Karina, and Nigel, 45, have two children together – Joshua, four, and one-year-old Logan – and Karina has a third son, Adam, 13, who, along with Melody, has a different biological dad.
She feels the accusation could have torn her entire family apart, and has never received an apology from the hospice.
Karina added: “This could have resulted in my whole family being taken away from me and the reason I want to share my story is that I don’t want anyone else to go through what we’ve gone through.
“We’re quite a strong family because of everything we have gone through with Melody but another family could be destroyed by something like this.”
She wants the hospice to ensure all of its staff are fully briefed on a child’s care plan and medical needs so that no more families have to experience their distress.
Melody’s undiagnosed condition causing the severe bleeds requires regular blood transfusions, and she also suffers from Rett syndrome, which affects the development of the brain and causes severe physical and mental disability.
She is barely able to speak, so her mum relies on her knowledge and experience of her daughter’s conditions to know how to care for her.
Her illness also causes Melody to suffer from epilepsy, hyperventilation and acid reflux, and as her small intestine does not function properly, she cannot eat and has to be fed by an IV line, as well as using a colostomy bag.
Although a mixture of ketamine and morphine is an extreme measure for such a young person, her mum said it has helped improve her quality of life.
Karina said: “I shouldn’t have to see fresh blood coming out of my baby girl’s body.
“It’s impossible to explain what this does to a mother.
“Every new drug that she is put on breaks my heart a little bit more.
“I feel like I’m on a countdown with her.
“I can’t get over the fact that, day in, day out, I have to watch my little girl slowly dying in front of my eyes.
“So I try to concentrate on seeing a positive – the quality of life that these drugs actually give her.
“Before she was put on her PCA pump, a pump connected to an IV line that delivers a small but constant flow of pain relief, Melody was constantly in pain, to the extent that she didn’t want to even sit up because she couldn’t handle it.
“Her eyes were always swollen closed, she was always covered in bruises, as a result of internal bleeding.
“She couldn’t even sit up before but now she is happy.
“Some days if you looked at her you wouldn’t even know she had all these things wrong with her.
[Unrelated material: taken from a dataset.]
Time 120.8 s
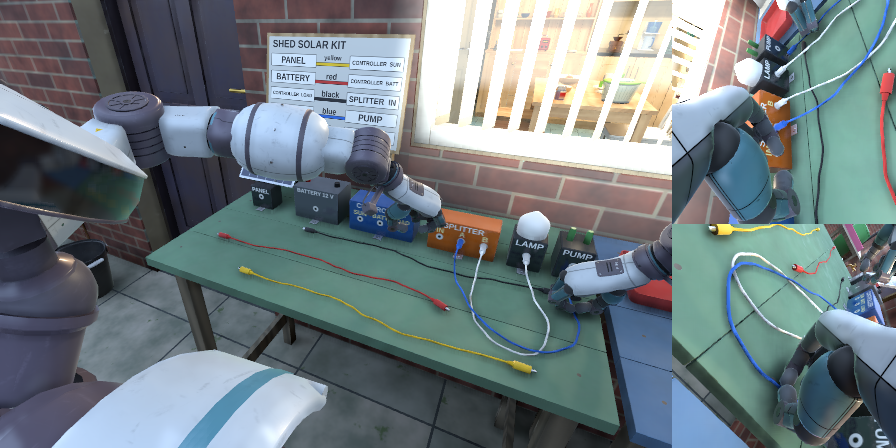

“What scares me is that if she had been taken away from me, she would have given up on life.
“She’s so family-orientated.
“She can’t generally talk but she turned around the other day and said to Nigel ‘I love you’.”
A spokesman for Shooting Star Chase said the hospice currently cares for 700 families across London and Surrey who have a child with a life-limiting condition and that they regularly meet with professionals to ensure they have a full understanding of a child’s needs.
He added: “Our qualified nurses and carers work to a professional code of conduct and have an obligation to raise any issues in order to resolve them in the best interest of the child.
“We have been in communication with the Driscoll family to explain our processes in line with regulatory obligations, and are happy to continue that communication should the family wish to do so.”